> At some point, they need to stop asking "can we add this feature?" and start asking "does this text editor need a network-aware rendering stack?"

They didn’t stop there. They also asked “does this need AI?” and came up with the wrong answer.

"For nearly thirty years, notepad.exe was the gold standard for a "dumb" utility which was a simple, win32-backed buffer for strings that did exactly one thing...display text."

Well, except that this did not prevent it from having embarrassing bugs. Google "Bush hid the facts" for an example. I'm serious, you won't be disappointed.

I think complexity is relative. At the time of the "Bush hid the facts" bug, nailing down Unicode and text encodings was still considered rocket science. Now this is a solved problem and we have other battles we fight.

I couldn't agree more. A text editor exposing an attack surface via a network stack is precisely the kind of bloat that makes modern computing ultra-fragile.

I actually built a "dumb" alternative in Rust last week specifically to escape this. It’s a local-only binary—no network permissions, encrypted at rest, and uses FIPS-compliant bindings (OpenSSL) just to keep the crypto boring and standard.

It’s inspectable if you want to check the crate: https://github.com/BrowserBox/FIPSPad

>At some point, they need to stop asking "can we add this feature?" and start asking "does this text editor need a network-aware rendering stack?"

But so far as I can tell the bug isn't related to "network-aware rendering stack" or AI (as other people are blindly speculating)?

From MSRC:

>How could an attacker exploit this vulnerability?

>An attacker could trick a user into clicking a malicious link inside a Markdown file opened in Notepad, causing the application to launch unverified protocols that load and execute remote files.

Sounds like a bug where you could put an url like \\evil.example\virus.exe into a link, and if a user clicks it executes virus.exe

Things started going downhill when they added a Bing option to one of the menus, which was only very recently after they added support for *nix newlines. A very mishandled product, but then the whole OS has been mishandled since 10. Some would say 7.

Question is, did they even realize they added a network-aware rendering stack...

It'd be more hilarious if it weren't so sad. In just 10 years a disturbingly large number of huge development teams decided that making a GUI application using the old ways [1] was too hard and decided to ship an entire web engine (electron) to render 10 buttons.

[1] (native GUI widgets? agggh)

Unfortunately, code execution in text editors aren't a new thing. Vim had one published in 2019: https://github.com/numirias/security/blob/master/doc/2019-06...

Another in 2004: https://www.cve.org/CVERecord?id=CVE-2002-1377

Neither vim nor Notepad are purely for displaying text though.

The day calculator brought me to an MS Store login was the day I became a radical.

> viewing data is a fundamental failure of the principle of least privilege.

I read the cwe not cve, was wrong. It's still early in the morning...

I'm not sure if we should use "gold standard" together with the little piece of garbage that notepad.exe was for most of its existence. It has been the bane for anyone who had to do work on locked down Windows servers and had to, e.g., edit files with modern encodings. They fixed some of it in the meantime, but the bitter taste remains.

You goto go with the times man, goto write yourself a fulltime job with a legacy.

EDIT: THE OLD NOTEPAD IS STILL IN WINDOWS AND WE CAN USE IT!

https://learn.microsoft.com/en-us/answers/questions/3845356/...

You basically have to find the "execution alias" setting and disable notepad and you get the ole reliable :D

OLD POST:

This has hurt me specifically. Since I work without IDEs, no VIM, no vs code. On linux I use nano, on windows I use Notepad. I like the minimalism and the fact that I have absolute control, and that I can work on any machine without needing to introduce an external install.

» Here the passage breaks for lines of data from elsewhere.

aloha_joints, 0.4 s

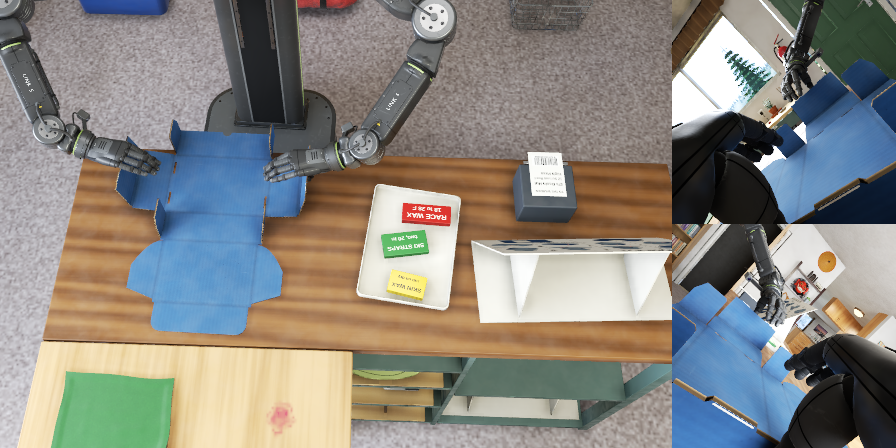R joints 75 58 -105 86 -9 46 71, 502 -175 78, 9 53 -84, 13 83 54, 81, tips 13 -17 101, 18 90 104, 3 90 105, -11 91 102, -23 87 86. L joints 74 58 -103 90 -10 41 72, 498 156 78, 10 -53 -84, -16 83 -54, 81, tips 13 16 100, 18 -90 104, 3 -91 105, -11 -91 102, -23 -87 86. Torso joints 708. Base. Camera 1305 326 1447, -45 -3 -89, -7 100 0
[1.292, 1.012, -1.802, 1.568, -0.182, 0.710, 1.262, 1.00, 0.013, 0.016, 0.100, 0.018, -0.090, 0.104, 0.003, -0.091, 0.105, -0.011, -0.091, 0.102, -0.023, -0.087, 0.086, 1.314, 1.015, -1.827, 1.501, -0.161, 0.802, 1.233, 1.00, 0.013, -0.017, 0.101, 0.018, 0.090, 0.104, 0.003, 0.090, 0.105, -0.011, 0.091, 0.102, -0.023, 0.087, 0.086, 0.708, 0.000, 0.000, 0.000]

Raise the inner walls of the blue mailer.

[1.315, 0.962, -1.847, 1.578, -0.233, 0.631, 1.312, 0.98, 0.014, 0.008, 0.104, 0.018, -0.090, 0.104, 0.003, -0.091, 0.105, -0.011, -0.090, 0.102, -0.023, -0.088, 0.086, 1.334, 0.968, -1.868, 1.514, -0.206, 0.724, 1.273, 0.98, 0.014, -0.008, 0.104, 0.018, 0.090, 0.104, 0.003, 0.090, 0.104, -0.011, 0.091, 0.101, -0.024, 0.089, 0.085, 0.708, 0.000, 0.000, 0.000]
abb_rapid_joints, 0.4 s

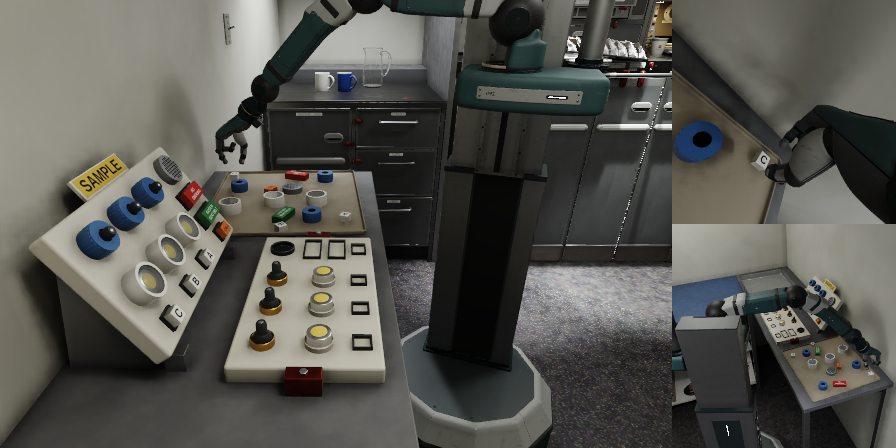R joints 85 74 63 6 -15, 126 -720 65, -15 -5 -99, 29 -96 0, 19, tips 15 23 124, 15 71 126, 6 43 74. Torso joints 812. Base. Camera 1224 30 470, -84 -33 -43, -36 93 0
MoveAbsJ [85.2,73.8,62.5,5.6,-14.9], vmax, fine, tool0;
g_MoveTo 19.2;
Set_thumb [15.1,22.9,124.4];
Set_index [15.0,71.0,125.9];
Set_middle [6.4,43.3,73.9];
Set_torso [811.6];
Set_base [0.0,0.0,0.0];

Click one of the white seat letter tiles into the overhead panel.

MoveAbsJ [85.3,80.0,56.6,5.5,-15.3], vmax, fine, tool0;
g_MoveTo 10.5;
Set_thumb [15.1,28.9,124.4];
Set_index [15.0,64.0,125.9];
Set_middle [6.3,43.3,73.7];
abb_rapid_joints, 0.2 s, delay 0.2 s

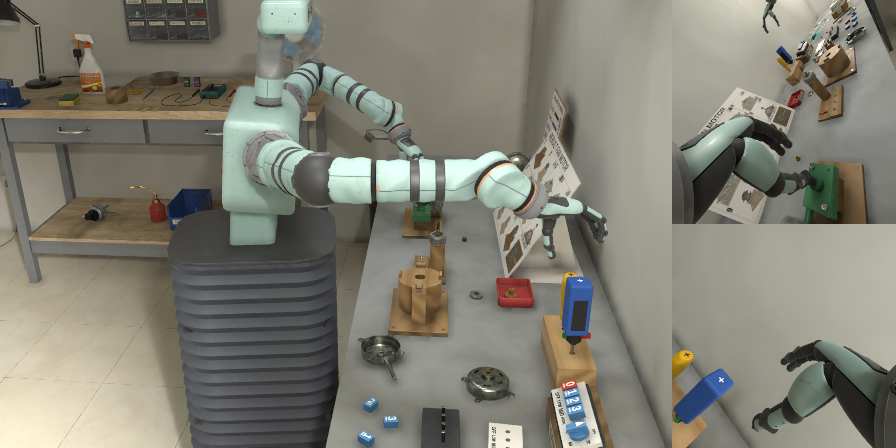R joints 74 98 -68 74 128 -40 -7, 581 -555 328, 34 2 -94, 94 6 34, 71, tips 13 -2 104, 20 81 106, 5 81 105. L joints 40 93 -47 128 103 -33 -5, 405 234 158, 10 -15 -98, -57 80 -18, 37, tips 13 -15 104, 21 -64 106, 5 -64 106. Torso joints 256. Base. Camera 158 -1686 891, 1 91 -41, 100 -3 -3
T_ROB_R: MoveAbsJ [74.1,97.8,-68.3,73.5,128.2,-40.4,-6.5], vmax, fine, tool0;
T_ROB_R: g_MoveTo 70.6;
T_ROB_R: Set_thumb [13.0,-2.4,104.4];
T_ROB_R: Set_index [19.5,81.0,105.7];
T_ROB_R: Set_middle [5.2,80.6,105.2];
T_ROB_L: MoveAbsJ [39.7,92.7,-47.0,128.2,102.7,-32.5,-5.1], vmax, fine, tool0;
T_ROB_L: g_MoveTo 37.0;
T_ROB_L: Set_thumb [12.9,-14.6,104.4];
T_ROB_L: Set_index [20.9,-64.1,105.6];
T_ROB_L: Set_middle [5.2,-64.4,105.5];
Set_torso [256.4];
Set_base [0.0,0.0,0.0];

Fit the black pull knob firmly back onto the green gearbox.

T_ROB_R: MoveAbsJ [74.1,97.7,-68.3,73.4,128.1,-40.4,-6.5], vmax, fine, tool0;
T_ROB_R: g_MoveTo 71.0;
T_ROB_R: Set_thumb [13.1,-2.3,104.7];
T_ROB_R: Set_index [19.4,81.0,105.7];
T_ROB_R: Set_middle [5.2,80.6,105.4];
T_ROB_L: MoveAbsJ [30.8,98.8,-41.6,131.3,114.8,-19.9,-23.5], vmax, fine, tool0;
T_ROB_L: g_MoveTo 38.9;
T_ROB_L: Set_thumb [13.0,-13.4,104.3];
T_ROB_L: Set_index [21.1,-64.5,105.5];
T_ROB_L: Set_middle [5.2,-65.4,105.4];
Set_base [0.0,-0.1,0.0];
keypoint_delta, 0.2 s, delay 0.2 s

Last couple of years notepad started getting more features, but I'm very practical so I just ignored them, logged out of my account when necessary, opted out of features in settings, whatever.

But now this moment feels like I must change something, we need a traditional notepad.exe or just copy it from a previous version, I'll try adding NOTEPAD.exe to a thumb drive and having that. But it's a shame that it breaks the purity of "working with what's installed".

tell this to level N-1 managers that want to get promoted by the only way of "launching features"

A utility meant for viewing data? I don't think you understand what a text editor is.

I'd agree that recent features feel a bit unnecessary, but it does need to edit and write files - including system ones (going through however that is authorised). You could sandbox a lot of apps with limited impact, but it would make a text editor really useless. Least privilege principles work best when you don't need many privileges.

They should have called it Emacs. Then everybody would have known.